那些珠宝,式样一看就是年轻女人佩戴的,难怪周夫人这么说。

周家只有一个独子,周书彦又很忙,她缺个女儿陪她说话,也是正常。

周夫人爽朗,陈蝉衣偶尔推脱不掉,也只能收下。

周夫人原本想留陈蝉衣吃午饭,下午再做其他打算。

将近正午,周书彦却回来了。

看见她,周书彦礼貌颔首:“陈小姐。

陈蝉衣也温和挂上笑脸:“周先生。”

他们两个才是同辈,话题理应更多,再加上中间还有李潇这层关系。

周书彦原本是要进书房的,倒是停下脚步,不冷不淡,和她寒暄了几句。

陈蝉衣其实想问问,昨天晚上李潇究竟发生了什么。

只是周书彦不主动提。

她担心犯忌讳,也就没找到机会问。

这时候,佣人急急忙忙从前厅进来,附在周书彦耳边,说了几句什么。

周书彦眉头轻轻一挑:“他来做什么?”

“说是来找您的。”

“我不在家。”

佣人为难:“应该不成,您今早开去市委大楼那辆车,就停院子里,他是瞧见了,一口咬死您回来了呢。”

陈蝉衣默不作声。

周书彦难得目露烦躁:“就他一个?”

“是。”

“我在书房等他。”

“是。

客厅下陷的沙发,周家夫人面色也不怎么好看。

陈蝉衣估摸是麻烦事,起身拎过手包:“我正好下午还有些事,就先告辞了。”

周家夫人笑笑,这时候也没留她。

周书彦抬起下巴:“你去送送陈小姐,从侧门走。”

“?。”

佣人走过来:“陈小姐,您跟我来。”

“麻烦了。”

这几年,周书彦在京城的名号叫得很响。商怕官,钱畏权,再有钱的富商,被个半吊子京官捏在手里,也是轻轻松松的事。

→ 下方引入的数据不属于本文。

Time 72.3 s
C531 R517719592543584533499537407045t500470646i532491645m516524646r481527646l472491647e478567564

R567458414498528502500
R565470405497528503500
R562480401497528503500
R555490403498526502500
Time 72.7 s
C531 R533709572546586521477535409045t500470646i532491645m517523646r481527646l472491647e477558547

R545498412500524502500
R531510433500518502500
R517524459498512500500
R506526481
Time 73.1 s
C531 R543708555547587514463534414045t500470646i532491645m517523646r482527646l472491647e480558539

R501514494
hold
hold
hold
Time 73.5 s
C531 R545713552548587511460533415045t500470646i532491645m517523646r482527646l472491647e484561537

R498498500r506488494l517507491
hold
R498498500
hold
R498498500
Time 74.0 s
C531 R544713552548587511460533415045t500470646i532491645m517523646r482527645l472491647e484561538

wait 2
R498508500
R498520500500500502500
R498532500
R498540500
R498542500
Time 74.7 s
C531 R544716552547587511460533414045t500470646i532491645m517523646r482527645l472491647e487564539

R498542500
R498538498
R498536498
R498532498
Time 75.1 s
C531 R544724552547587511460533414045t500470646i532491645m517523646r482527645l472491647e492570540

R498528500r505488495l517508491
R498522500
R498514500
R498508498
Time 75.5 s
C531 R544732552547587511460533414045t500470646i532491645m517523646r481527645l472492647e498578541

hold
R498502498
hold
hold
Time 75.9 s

他位置坐那么稳,尚且给几分脸的,想必不是简单能推脱的人物。

陈蝉衣不言,跟着佣人穿过院子。

五月,院子里绿树浓荫,周家院子布置得古意森森。

佣人指着侧门:“陈小姐路上小心。”

陈蝉衣点点头。

司机在正门那儿,不过这也有小路能出去。

陈蝉衣正摸出手机,准备给司机发定位,再问问李潇晚上吃什么。

樟树枝桠长得低,快挂在脸上了,她抬手轻轻拂开。

眼前巷子里,停着一辆黑色的车。

车牌有些眼熟。

总觉得在哪里见过。

上蒙蒙细雨,陈蝉衣没细想,正要迈出去。

“陈小姐!”

她疑惑回头,想知道在这种巷子里,难不成还遇上熟人?

然而那声音却并不是喊她的。

黑色车旁,一名黑衣男子撑着雨伞,正弯腰敲后排车窗:“陈小姐,您不能在这里。”

后排并不理会。

男人又敲几下,继续喊:“陈小姐,陈小姐?”

车窗终于摇下来。

天色愈发昏沉,细雨灰蒙蒙一片。

陈蝉衣站在原地,有一瞬就像是停滞了呼吸。

她目光如浮雨,一寸寸描摹车内女人的面容,白皙精致,红唇明艳,鼻梁,眉骨,无一不动人。

那双勾魂摄魄的狐狸眼璀璨,然而眉宇压得极低,几乎携着丝雨的阵阵寒意。

五月凉雨刺骨。

那些被刻意遗忘的面容,不愿回想的往事,细针般狠狠刺进了心脏。陈蝉衣脚下生根,血液急剧倒流,霎那间连心跳仿佛也暂停了。

陈慧像是看见她,又像是没看见,斜斜地靠着车窗,拨弄自己鲜红的指甲。

挑起红唇,极轻蔑一笑:“我停在这,是碍周家不顺眼了,还是碍你不顺眼了?出了事,自有郑家替我摆平,你慌什么。”